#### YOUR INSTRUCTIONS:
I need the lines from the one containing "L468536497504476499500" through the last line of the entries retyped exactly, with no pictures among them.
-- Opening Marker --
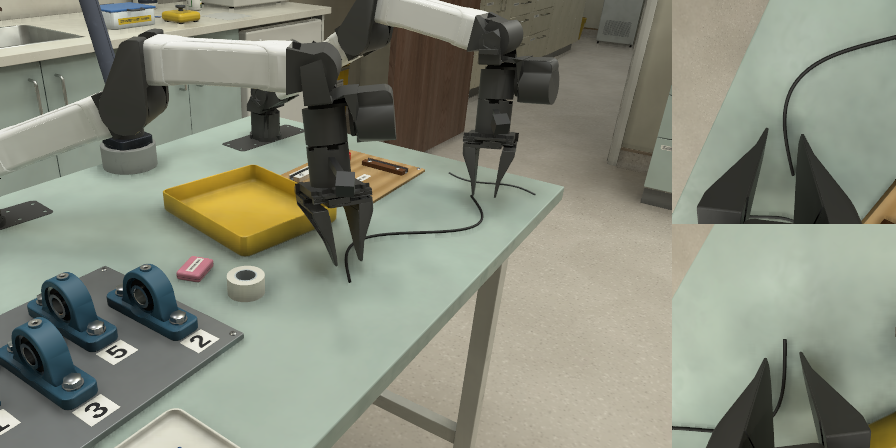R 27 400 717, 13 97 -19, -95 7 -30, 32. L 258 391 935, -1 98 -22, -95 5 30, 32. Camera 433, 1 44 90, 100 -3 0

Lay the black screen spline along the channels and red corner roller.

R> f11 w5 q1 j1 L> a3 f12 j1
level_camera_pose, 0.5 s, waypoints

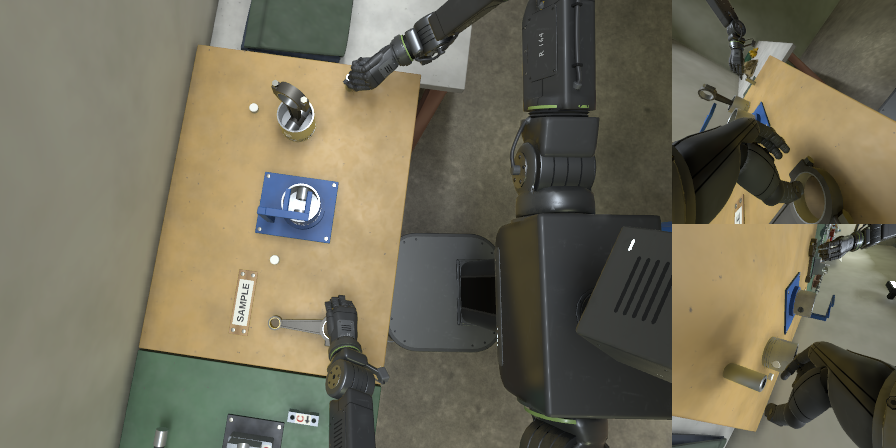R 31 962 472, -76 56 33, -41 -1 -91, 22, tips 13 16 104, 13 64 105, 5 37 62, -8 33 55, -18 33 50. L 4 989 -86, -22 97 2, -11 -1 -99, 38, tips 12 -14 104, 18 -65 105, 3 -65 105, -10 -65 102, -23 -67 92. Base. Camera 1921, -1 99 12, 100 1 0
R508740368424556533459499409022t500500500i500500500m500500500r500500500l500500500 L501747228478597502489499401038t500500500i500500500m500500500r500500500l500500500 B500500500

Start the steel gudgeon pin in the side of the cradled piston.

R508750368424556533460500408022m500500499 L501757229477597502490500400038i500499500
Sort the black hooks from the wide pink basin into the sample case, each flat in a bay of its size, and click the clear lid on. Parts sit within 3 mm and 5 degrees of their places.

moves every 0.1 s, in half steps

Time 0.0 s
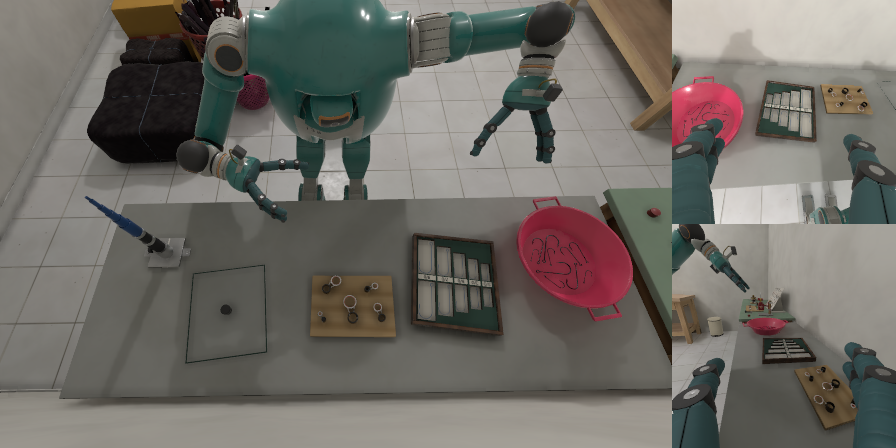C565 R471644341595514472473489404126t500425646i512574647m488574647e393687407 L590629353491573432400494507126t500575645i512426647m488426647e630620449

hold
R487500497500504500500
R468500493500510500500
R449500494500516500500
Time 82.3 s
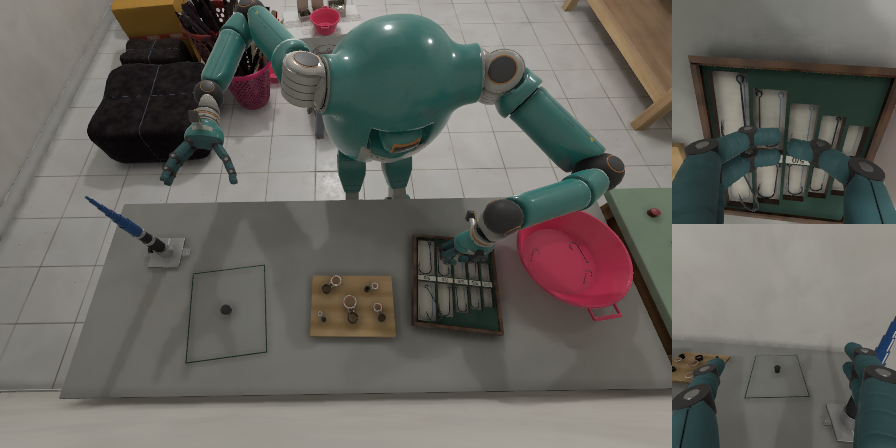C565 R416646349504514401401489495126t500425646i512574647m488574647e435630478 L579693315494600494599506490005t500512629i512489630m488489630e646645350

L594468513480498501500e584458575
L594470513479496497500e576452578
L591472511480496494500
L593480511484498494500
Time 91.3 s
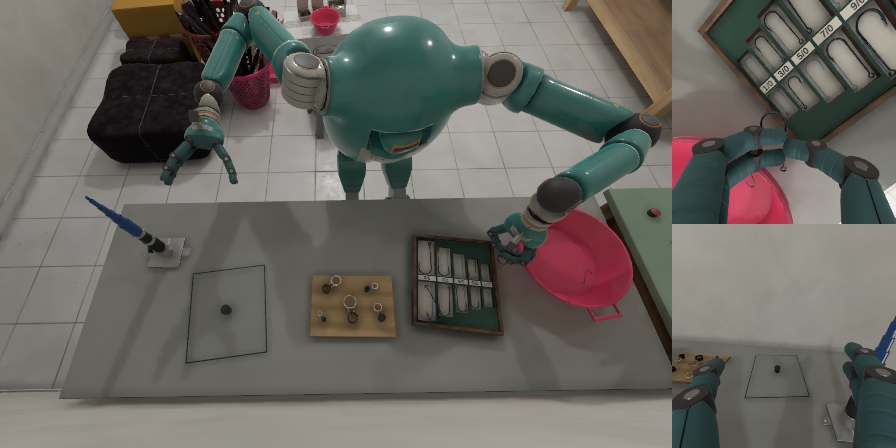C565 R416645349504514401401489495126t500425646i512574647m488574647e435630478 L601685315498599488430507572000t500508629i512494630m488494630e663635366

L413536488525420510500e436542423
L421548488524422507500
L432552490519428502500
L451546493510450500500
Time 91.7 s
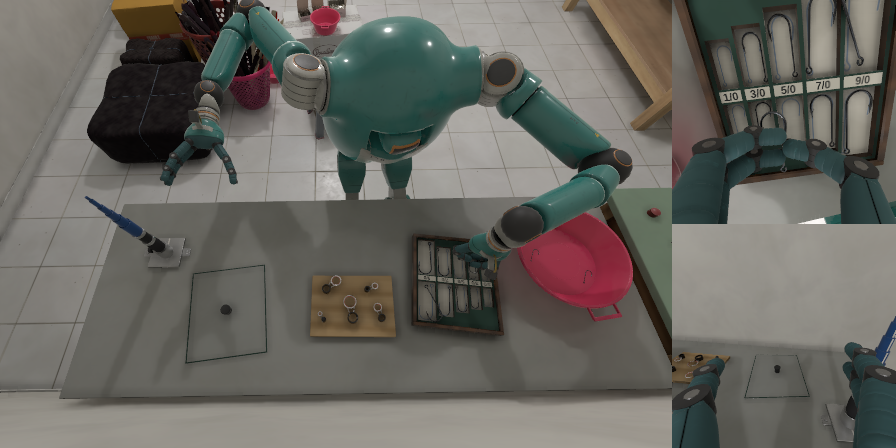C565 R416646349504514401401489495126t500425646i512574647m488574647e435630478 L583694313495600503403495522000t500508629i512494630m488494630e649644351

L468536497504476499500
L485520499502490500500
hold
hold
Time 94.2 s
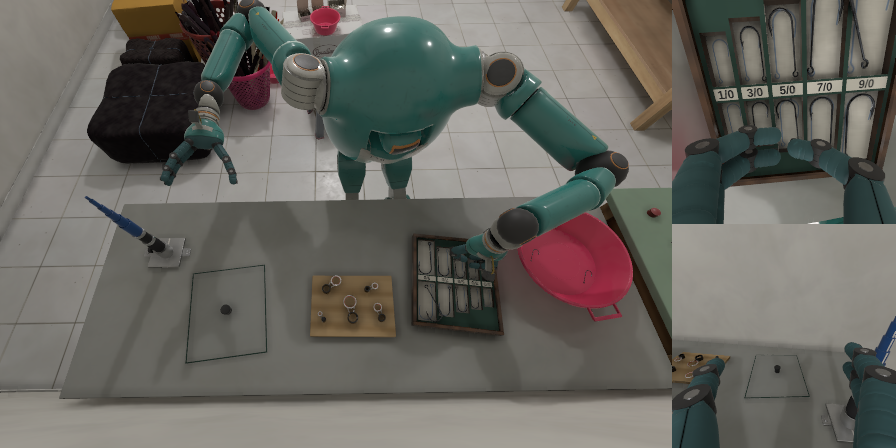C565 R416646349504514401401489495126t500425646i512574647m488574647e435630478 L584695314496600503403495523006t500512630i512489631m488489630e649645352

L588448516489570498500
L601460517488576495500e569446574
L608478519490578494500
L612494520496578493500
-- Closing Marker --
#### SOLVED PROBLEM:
L468536497504476499500
L485520499502490500500
hold
hold
Time 94.2 s
C565 R416646349504514401401489495126t500425646i512574647m488574647e435630478 L584695314496600503403495523006t500512630i512489631m488489630e649645352

L588448516489570498500
L601460517488576495500e569446574
L608478519490578494500
L612494520496578493500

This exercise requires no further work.